Deprimente, poi, la constatazione della mancanza della mano pubblica nel guidare un’evoluzione urbanistica ordinata del centro storico. Non un solo progetto è stato realizzato negli ultimi cinquant’anni. La storia del dibattito pubblico sulla necessità di recuperare il cuore della vecchia Girgenti è piena di occasioni mancate: dai 25 miliardi di lire di finanziamenti regionali degli anni ’80, ai dodici milioni di euro di investimenti  recentemente persi per il progetto di Ravanusella, al blocco senza esito del progetto di rigenerazione urbana di Terravecchia. 

(Il serbatoio dell’Itria con i resti del Castello di Girgenti)

Un altro progetto, ora, rischia di fare la stessa fine. Grazie all’operato attento di alcuni tecnici comunali, lo scorso anno un piano di recupero di tre isolati del quartiere di Santa Croce è stato ammesso al finanziamento per un importo di due milioni di euro. Si tratta della realizzazione di 20 unità abitative da concedere a canone calmierato a chi non possiede altri immobili. Il progetto, comunque, è importante aldilà delle poche persone che potranno usufruire di un alloggio, perché il recupero di questa piccola porzione del Rabato innescherebbe un effetto domino sul risanamento delle abitazioni vicine. I tecnici comunali hanno curato il progetto di massima che è stato approvato dalle autorità regionali, assegnando il relativo finanziamento.
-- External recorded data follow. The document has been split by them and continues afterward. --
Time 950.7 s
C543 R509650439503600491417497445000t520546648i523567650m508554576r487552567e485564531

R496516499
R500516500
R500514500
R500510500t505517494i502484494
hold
Ora bisognerebbe passare alla redazione del progetto esecutivo e poi all’assegnazione dei lavori. Ad oggi, però, dopo diversi mesi dall’approvazione regionale, il comune non ha ancora provveduto all’assegnazione dell’incarico esecutivo, con il rischio che si accumulino ritardi che possono portare, come già visto tante volte in passato, alla revoca del finanziamento. 

Il sindaco e la giunta sono stati lesti ad attribuirsi il merito dell’iniziativa di recupero, a cui non hanno mai lavorato ne inviato input di qualunque genere agli uffici comunali, quanto lenti (direi meglio fermi) nell’ accompagnare le successive fasi del progetto.

(Le macerie a pochi passi dalla chiesa di Santa Croce)

Forse il recupero della zona di Santa Croce non è proprio tra le priorità dei nostri amministratori. Si tratta di un quartiere povero di strutture urbanistiche, povero nella tipologia delle case realizzate, con un basso reddito dei residenti che ancora si ostinano ad abitarle, di cui una larga parte sono persone immigrate. Una situazione simile a quella del quartiere Ravanusella. Si tratta di cittadini che non hanno una grande capacità di pressione sulle istituzioni e, quindi, meritevoli una considerazione attenuata, secondo le logiche clientelari correnti. Così, se nel caso della frana che ha colpito la zona centrale del viale della Vittoria circa 10 anni fa, l’amministrazione si mobilitò risolvendo il problema della messa in sicurezza in pochi mesi, nel caso di Santa Croce l’attenzione sembra essere molto diversa.

(L’abbandono e il degrado in via Zuppardo)

Per capire la differenza, basti pensare che nel mese di giugno scorso il comune ha abbattuto una casa abbandonata a ridosso della chiesa di Santa Croce, da cui distava appena una decina di metri, creando un cumulo di rovine, senza preoccuparsi di mettere in sicurezza l’area (roba da lasciare basiti)

La zona delle rovine si è ben presto trasformata in una mini-discarica a cielo aperto, con conci di tufo affioranti e in precario equilibrio, che rappresentano un pericolo per i bambini che giocano nelle vicinanze. 

Ecco, sarebbe salutare che il sindaco e l’intera amministrazione, oltre a sbrigare celermente le carte che riguardano il progetto di Santa Croce e a mettere in sicurezza la zona, facessero anche loro una passeggiata nel centro storico, per rendersi conto dei pericoli affioranti, del degrado e delle potenzialità del luogo. Sono sicuro che, per l’occasione, Marco li accompagnerebbe volentieri, rinunciando anche al suo compenso professionale.